A silence hung between us. I felt blame inside that silence, so strong it was as if it were physically embodied and resting squarely over my head. To lay blame. It’s a strange expression. To lay it at someone’s feet, like an offering? To lie inside it, suffocating? To fall in a pool of it and drown?
Perhaps blame is the way the universe organizes itself around tragedy and loss. Without blame, suffering is random, and that kind of randomness leads to madness.
Polly presented herself in front of us, then dragged us across the dirt to a clump of flowers with bright-yellow blossoms.
“See what I found? See how they face the sun?” Polly said. “That means they’re sunflowers. Sunflowers face the sun all the time in the day even if the sun moves.”
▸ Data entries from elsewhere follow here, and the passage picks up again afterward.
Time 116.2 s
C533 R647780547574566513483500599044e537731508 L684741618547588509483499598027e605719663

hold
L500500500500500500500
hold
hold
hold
They were not actually sunflowers—they were prince daisies—but I wasn’t going to correct her.
“Where did you learn that?” I asked her.
“From Emme-and-Emme.”
Your father gave me a look.
“That’s weird,” Polly said, bending down. “These two aren’t facing the sun. They’re facing away. They must be sick.”
“Maybe they think there’s another sun,” your father said.
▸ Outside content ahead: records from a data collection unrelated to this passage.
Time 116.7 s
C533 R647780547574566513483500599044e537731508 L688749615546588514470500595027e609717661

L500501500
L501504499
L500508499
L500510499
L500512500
Polly looked up in the sky.
“That would be very bad,” she said. “Because then the sunflowers would keep turning and turning, and they would get a pain.”
I picked her up and held her on my hip. Clara came and stood beside us. The four of us looked up at the single sun in its corner, poking between the clouds. Is that what I did last summer—see two suns in a single sky and forget which way to turn for sustenance? It was dangerous, doing that. It was possible to drop seeds at the wrong time, in the wrong places, failing to grow the expected future. It was possible to rush forward, looking back, and break your neck.
Thirty-six
I SEE THAT there is nothing left to do but to set down what happened next in London, last August.
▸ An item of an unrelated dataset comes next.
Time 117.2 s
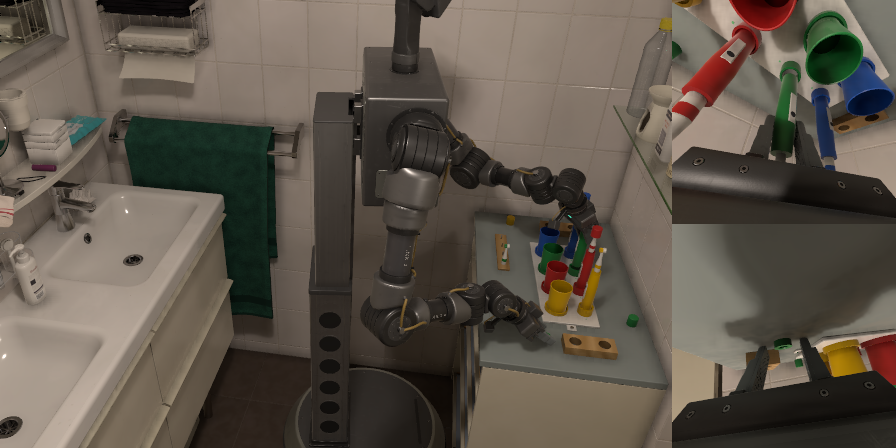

Patrick stood in the doorway of his office at the gallery and shouted my name. He lifted me up and embraced me. There was a feeling that no time at all had passed, that I still knew him well, and that he knew me, that we were both still young in spite of our altered exteriors.
He gave me a tour of the gallery. We had a beer in the pub next door. We exchanged personal histories.
He had never married. He had never had children. He had lived with many women, but so far, he hadn’t fancied the few who’d wanted to marry him, and the ones he’d wanted to make a go of it with had unfortunately wised up in
the end.
He struck me as fundamentally changed. He seemed humble and modest. I asked him if he’d finally discovered humility.
He laughed. “Hard to support my old bravado in the face of such dismal results.”
He was still taking pictures, but he’d given up trying to make a living from it. He was content running the gallery, trying to discover and nurture the talent of others. At some point, he said, it would be necessary to move home to Ireland. His father was still alive, but not in good health.
We took a walk beside the Thames. For the first time that week, I didn’t notice the weather, or the time, or the color of the river. I noticed only Patrick. He said we ought to pop into the Tate. There was a new installation by a Polish artist he wanted to see. We’d just make it before the museum closed for the night.
The exhibit was a simple, enormous rectangular structure that took up most of the first floor of the museum. The outside was steel and wood, painted black, and the inside was darkness. The exhibit was called How It Is, taken from the Samuel Beckett novel of the same name. Patrick read the placard posted on the wall out loud: “ ‘How shall I move forward? you might ask yourself, as you stand at the threshold, confronted by the darkness ahead.’
“Dramatic, isn’t it?” he said.
“Or melodramatic.”
“Shall we have a go anyway?”
“Why not?”
We entered the structure and were suddenly enveloped in an astonishing darkness. It was darkness like you never find in nature. Darkness like you never find anywhere. Darkness like a gateway into a different world. I walked slowly, taking small, uncertain steps. I could hear strangers floating by us, heading out of the blackness as we headed in. I became dizzy, thinking I had a long way to go to get to the end. But the room was shorter than it seemed, and the end was there before I expected it, a sudden velvet wall at my fingertips.